Closed vnicolici closed 3 years ago
Dear @vnicolici, thanks for bringing this to my attention. I hesitate to comment further without looking into the numbers for Romania more closely. I hope, as you do, that the mismatch between official and excess deaths is smaller this time around and the estimates correct, but appreciate your concern. I think this might be resolved as more data comes in -- right now, the model might be responding in part to an apparent drop in cases in recent days (that may very well be illusory). Generally, the most recent days are among the hardest to predict. For instance, the most recent testing data is from September 21st, quite some time ago, and that is an important predictor -- in its absence, the model will be tend to be more conservative, I would think (and Romania's predicted death rate is as-is very high).
The delays in reporting is certainly a real problem - this is part of what this estimation problem so difficult generally (as this happens in other countries too). In principle, the models should adapt accordingly - optimizing their objective even with such noisy data - but they won't be right in every instance. In this case, dropping a few months of data would probably not make any difference, I suspect, as the model would not place much weight on these in any event (it is trained on all countries).
All that said, I will see if there is anything particularly off about Romania's data/prediction.
Hi again @vnicolici -- appears this issue was due to some incompleteness in the most recent data for Romania -- estimates are now that this wave has surpassed that of November 2020 (which was before vaccinations began in the country). Of course, there is still quite a bit of uncertainty, especially for the most recent days. What I will do is however close this issue, if you don't mind, as estimates appear reasonable. Feel free to reopen this at any time if you can think of any way to improve on the estimates, or still think they are unlikely to be correct. Also reopen/open a new issue if you can think of a way to improve these estimates.

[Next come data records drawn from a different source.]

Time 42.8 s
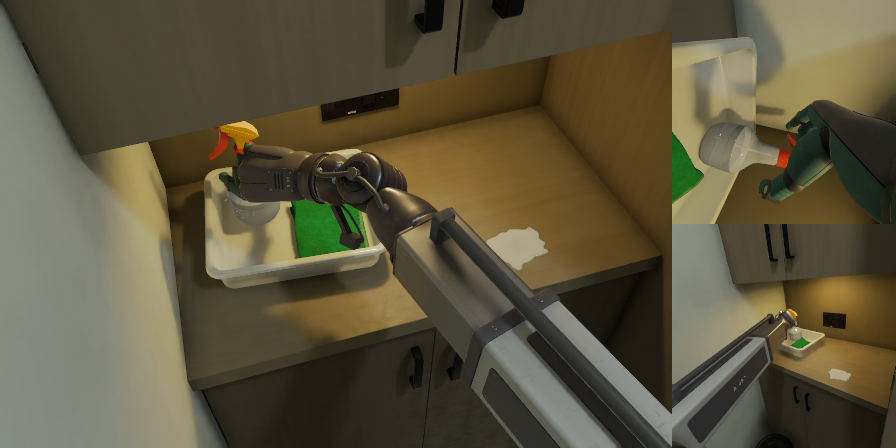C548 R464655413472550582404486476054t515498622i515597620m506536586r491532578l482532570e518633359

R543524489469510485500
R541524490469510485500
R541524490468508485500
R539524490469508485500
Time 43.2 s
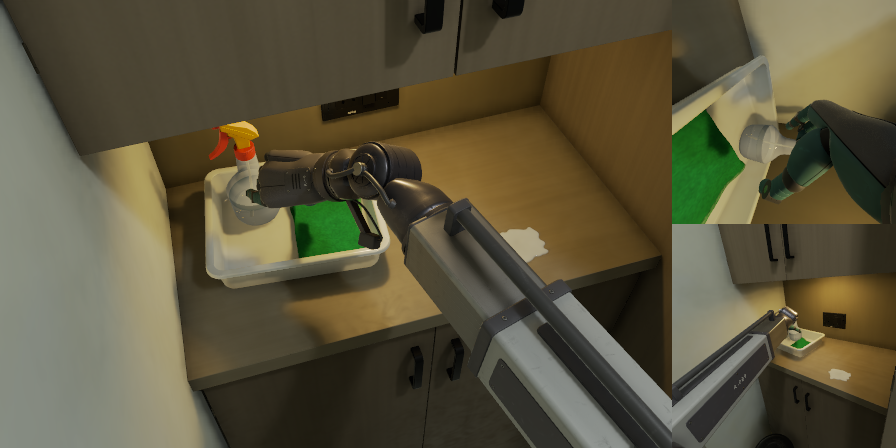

Just letting you know that I am once again looking into this -- my suspicion is some issue in the incoming data to calculate distance-weighted averages
Some ACM data for September came out for Romania and is now available on https://github.com/akarlinsky/world_mortality. Looks like this time the peak COVID deaths won't be so heavily undercounted (hopefully) as they were in the previous two waves, but it's gonna be about a month before we have October data.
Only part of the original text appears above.